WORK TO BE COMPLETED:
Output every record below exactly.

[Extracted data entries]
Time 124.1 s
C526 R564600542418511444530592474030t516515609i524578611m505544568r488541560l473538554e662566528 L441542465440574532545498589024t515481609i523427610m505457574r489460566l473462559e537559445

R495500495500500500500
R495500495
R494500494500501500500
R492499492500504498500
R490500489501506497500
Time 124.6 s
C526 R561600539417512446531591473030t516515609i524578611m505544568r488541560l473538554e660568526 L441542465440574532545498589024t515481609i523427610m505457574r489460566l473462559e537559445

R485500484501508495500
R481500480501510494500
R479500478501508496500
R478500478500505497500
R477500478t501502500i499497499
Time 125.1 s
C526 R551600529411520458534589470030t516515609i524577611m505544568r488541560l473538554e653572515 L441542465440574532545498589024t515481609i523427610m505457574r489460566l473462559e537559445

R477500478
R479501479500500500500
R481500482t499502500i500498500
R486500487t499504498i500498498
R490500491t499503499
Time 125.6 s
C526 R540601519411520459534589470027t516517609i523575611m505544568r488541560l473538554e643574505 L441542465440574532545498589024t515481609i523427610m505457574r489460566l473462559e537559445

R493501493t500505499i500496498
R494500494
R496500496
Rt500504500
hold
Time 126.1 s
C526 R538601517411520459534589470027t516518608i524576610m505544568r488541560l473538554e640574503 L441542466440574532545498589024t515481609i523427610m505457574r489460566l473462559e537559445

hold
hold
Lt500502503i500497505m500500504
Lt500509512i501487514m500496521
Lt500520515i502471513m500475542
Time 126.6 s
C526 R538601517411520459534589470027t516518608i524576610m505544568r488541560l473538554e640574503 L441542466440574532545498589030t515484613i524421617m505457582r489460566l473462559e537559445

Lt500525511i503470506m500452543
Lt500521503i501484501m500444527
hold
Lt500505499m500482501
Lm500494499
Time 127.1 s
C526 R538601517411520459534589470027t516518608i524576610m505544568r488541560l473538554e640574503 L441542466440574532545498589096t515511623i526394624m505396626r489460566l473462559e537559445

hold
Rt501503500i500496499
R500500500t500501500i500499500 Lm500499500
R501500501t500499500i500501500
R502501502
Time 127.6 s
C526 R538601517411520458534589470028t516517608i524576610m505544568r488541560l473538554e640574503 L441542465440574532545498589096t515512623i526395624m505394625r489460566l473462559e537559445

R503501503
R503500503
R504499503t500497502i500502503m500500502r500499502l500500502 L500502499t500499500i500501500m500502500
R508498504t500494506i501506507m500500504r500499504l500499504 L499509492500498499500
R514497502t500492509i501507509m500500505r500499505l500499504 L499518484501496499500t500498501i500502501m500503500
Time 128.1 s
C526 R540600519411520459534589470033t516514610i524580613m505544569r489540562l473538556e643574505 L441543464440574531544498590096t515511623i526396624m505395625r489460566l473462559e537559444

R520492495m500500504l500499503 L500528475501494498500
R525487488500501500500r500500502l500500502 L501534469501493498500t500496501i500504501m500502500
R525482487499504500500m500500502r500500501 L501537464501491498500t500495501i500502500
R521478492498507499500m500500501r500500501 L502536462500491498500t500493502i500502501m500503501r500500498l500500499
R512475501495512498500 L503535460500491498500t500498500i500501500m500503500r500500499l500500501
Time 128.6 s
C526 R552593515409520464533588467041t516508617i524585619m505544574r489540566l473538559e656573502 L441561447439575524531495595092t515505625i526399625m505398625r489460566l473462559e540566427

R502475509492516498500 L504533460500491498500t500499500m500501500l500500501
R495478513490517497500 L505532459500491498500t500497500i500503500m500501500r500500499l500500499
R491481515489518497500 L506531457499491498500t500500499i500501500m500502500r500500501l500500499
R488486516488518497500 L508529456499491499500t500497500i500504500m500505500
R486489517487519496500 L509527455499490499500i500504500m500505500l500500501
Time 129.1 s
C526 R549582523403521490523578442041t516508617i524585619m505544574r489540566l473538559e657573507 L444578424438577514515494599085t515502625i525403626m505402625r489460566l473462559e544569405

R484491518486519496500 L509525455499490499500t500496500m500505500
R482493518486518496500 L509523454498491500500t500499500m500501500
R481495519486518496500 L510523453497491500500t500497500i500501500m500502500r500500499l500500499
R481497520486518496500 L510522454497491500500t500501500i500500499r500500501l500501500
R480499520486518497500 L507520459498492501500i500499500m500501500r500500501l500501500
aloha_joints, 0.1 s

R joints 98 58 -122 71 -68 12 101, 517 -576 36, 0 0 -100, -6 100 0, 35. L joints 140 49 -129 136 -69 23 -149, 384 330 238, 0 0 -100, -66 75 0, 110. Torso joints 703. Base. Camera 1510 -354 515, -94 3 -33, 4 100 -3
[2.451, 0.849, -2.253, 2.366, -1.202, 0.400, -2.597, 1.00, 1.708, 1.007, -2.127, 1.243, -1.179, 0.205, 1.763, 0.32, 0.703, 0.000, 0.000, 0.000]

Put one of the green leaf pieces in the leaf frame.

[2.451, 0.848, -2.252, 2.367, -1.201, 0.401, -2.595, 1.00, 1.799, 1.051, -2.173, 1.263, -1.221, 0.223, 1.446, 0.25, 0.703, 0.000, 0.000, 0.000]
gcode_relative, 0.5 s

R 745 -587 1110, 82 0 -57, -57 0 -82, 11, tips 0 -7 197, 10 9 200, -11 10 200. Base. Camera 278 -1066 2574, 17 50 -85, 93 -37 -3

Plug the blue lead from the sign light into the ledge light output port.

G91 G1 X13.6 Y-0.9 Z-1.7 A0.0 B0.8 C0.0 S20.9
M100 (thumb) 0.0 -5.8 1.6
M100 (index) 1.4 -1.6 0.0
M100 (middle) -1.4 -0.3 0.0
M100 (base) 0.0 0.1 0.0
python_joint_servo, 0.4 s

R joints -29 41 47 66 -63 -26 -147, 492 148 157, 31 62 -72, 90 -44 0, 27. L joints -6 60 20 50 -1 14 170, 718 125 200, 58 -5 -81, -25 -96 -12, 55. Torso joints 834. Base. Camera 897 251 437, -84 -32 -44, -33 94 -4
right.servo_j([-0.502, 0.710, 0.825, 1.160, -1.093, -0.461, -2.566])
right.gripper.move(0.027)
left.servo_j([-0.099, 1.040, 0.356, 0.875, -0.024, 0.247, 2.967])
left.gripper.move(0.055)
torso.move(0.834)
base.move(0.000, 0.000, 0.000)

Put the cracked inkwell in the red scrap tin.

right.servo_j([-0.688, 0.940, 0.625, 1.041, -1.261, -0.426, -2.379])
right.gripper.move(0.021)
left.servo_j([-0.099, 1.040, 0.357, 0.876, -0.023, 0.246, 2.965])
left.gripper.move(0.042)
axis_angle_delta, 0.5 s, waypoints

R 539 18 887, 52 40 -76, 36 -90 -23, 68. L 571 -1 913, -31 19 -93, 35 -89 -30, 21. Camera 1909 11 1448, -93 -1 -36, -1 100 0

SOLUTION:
Time 124.1 s
C526 R564600542418511444530592474030t516515609i524578611m505544568r488541560l473538554e662566528 L441542465440574532545498589024t515481609i523427610m505457574r489460566l473462559e537559445

R495500495500500500500
R495500495
R494500494500501500500
R492499492500504498500
R490500489501506497500
Time 124.6 s
C526 R561600539417512446531591473030t516515609i524578611m505544568r488541560l473538554e660568526 L441542465440574532545498589024t515481609i523427610m505457574r489460566l473462559e537559445

R485500484501508495500
R481500480501510494500
R479500478501508496500
R478500478500505497500
R477500478t501502500i499497499
Time 125.1 s
C526 R551600529411520458534589470030t516515609i524577611m505544568r488541560l473538554e653572515 L441542465440574532545498589024t515481609i523427610m505457574r489460566l473462559e537559445

R477500478
R479501479500500500500
R481500482t499502500i500498500
R486500487t499504498i500498498
R490500491t499503499
Time 125.6 s
C526 R540601519411520459534589470027t516517609i523575611m505544568r488541560l473538554e643574505 L441542465440574532545498589024t515481609i523427610m505457574r489460566l473462559e537559445

R493501493t500505499i500496498
R494500494
R496500496
Rt500504500
hold
Time 126.1 s
C526 R538601517411520459534589470027t516518608i524576610m505544568r488541560l473538554e640574503 L441542466440574532545498589024t515481609i523427610m505457574r489460566l473462559e537559445

hold
hold
Lt500502503i500497505m500500504
Lt500509512i501487514m500496521
Lt500520515i502471513m500475542
Time 126.6 s
C526 R538601517411520459534589470027t516518608i524576610m505544568r488541560l473538554e640574503 L441542466440574532545498589030t515484613i524421617m505457582r489460566l473462559e537559445

Lt500525511i503470506m500452543
Lt500521503i501484501m500444527
hold
Lt500505499m500482501
Lm500494499
Time 127.1 s
C526 R538601517411520459534589470027t516518608i524576610m505544568r488541560l473538554e640574503 L441542466440574532545498589096t515511623i526394624m505396626r489460566l473462559e537559445

hold
Rt501503500i500496499
R500500500t500501500i500499500 Lm500499500
R501500501t500499500i500501500
R502501502
Time 127.6 s
C526 R538601517411520458534589470028t516517608i524576610m505544568r488541560l473538554e640574503 L441542465440574532545498589096t515512623i526395624m505394625r489460566l473462559e537559445

R503501503
R503500503
R504499503t500497502i500502503m500500502r500499502l500500502 L500502499t500499500i500501500m500502500
R508498504t500494506i501506507m500500504r500499504l500499504 L499509492500498499500
R514497502t500492509i501507509m500500505r500499505l500499504 L499518484501496499500t500498501i500502501m500503500
Time 128.1 s
C526 R540600519411520459534589470033t516514610i524580613m505544569r489540562l473538556e643574505 L441543464440574531544498590096t515511623i526396624m505395625r489460566l473462559e537559444

R520492495m500500504l500499503 L500528475501494498500
R525487488500501500500r500500502l500500502 L501534469501493498500t500496501i500504501m500502500
R525482487499504500500m500500502r500500501 L501537464501491498500t500495501i500502500
R521478492498507499500m500500501r500500501 L502536462500491498500t500493502i500502501m500503501r500500498l500500499
R512475501495512498500 L503535460500491498500t500498500i500501500m500503500r500500499l500500501
Time 128.6 s
C526 R552593515409520464533588467041t516508617i524585619m505544574r489540566l473538559e656573502 L441561447439575524531495595092t515505625i526399625m505398625r489460566l473462559e540566427

R502475509492516498500 L504533460500491498500t500499500m500501500l500500501
R495478513490517497500 L505532459500491498500t500497500i500503500m500501500r500500499l500500499
R491481515489518497500 L506531457499491498500t500500499i500501500m500502500r500500501l500500499
R488486516488518497500 L508529456499491499500t500497500i500504500m500505500
R486489517487519496500 L509527455499490499500i500504500m500505500l500500501
Time 129.1 s
C526 R549582523403521490523578442041t516508617i524585619m505544574r489540566l473538559e657573507 L444578424438577514515494599085t515502625i525403626m505402625r489460566l473462559e544569405

R484491518486519496500 L509525455499490499500t500496500m500505500
R482493518486518496500 L509523454498491500500t500499500m500501500
R481495519486518496500 L510523453497491500500t500497500i500501500m500502500r500500499l500500499
R481497520486518496500 L510522454497491500500t500501500i500500499r500500501l500501500
R480499520486518497500 L507520459498492501500i500499500m500501500r500500501l500501500
aloha_joints, 0.1 s

R joints 98 58 -122 71 -68 12 101, 517 -576 36, 0 0 -100, -6 100 0, 35. L joints 140 49 -129 136 -69 23 -149, 384 330 238, 0 0 -100, -66 75 0, 110. Torso joints 703. Base. Camera 1510 -354 515, -94 3 -33, 4 100 -3
[2.451, 0.849, -2.253, 2.366, -1.202, 0.400, -2.597, 1.00, 1.708, 1.007, -2.127, 1.243, -1.179, 0.205, 1.763, 0.32, 0.703, 0.000, 0.000, 0.000]

Put one of the green leaf pieces in the leaf frame.

[2.451, 0.848, -2.252, 2.367, -1.201, 0.401, -2.595, 1.00, 1.799, 1.051, -2.173, 1.263, -1.221, 0.223, 1.446, 0.25, 0.703, 0.000, 0.000, 0.000]
gcode_relative, 0.5 s

R 745 -587 1110, 82 0 -57, -57 0 -82, 11, tips 0 -7 197, 10 9 200, -11 10 200. Base. Camera 278 -1066 2574, 17 50 -85, 93 -37 -3

Plug the blue lead from the sign light into the ledge light output port.

G91 G1 X13.6 Y-0.9 Z-1.7 A0.0 B0.8 C0.0 S20.9
M100 (thumb) 0.0 -5.8 1.6
M100 (index) 1.4 -1.6 0.0
M100 (middle) -1.4 -0.3 0.0
M100 (base) 0.0 0.1 0.0
python_joint_servo, 0.4 s

R joints -29 41 47 66 -63 -26 -147, 492 148 157, 31 62 -72, 90 -44 0, 27. L joints -6 60 20 50 -1 14 170, 718 125 200, 58 -5 -81, -25 -96 -12, 55. Torso joints 834. Base. Camera 897 251 437, -84 -32 -44, -33 94 -4
right.servo_j([-0.502, 0.710, 0.825, 1.160, -1.093, -0.461, -2.566])
right.gripper.move(0.027)
left.servo_j([-0.099, 1.040, 0.356, 0.875, -0.024, 0.247, 2.967])
left.gripper.move(0.055)
torso.move(0.834)
base.move(0.000, 0.000, 0.000)

Put the cracked inkwell in the red scrap tin.

right.servo_j([-0.688, 0.940, 0.625, 1.041, -1.261, -0.426, -2.379])
right.gripper.move(0.021)
left.servo_j([-0.099, 1.040, 0.357, 0.876, -0.023, 0.246, 2.965])
left.gripper.move(0.042)
axis_angle_delta, 0.5 s, waypoints

R 539 18 887, 52 40 -76, 36 -90 -23, 68. L 571 -1 913, -31 19 -93, 35 -89 -30, 21. Camera 1909 11 1448, -93 -1 -36, -1 100 0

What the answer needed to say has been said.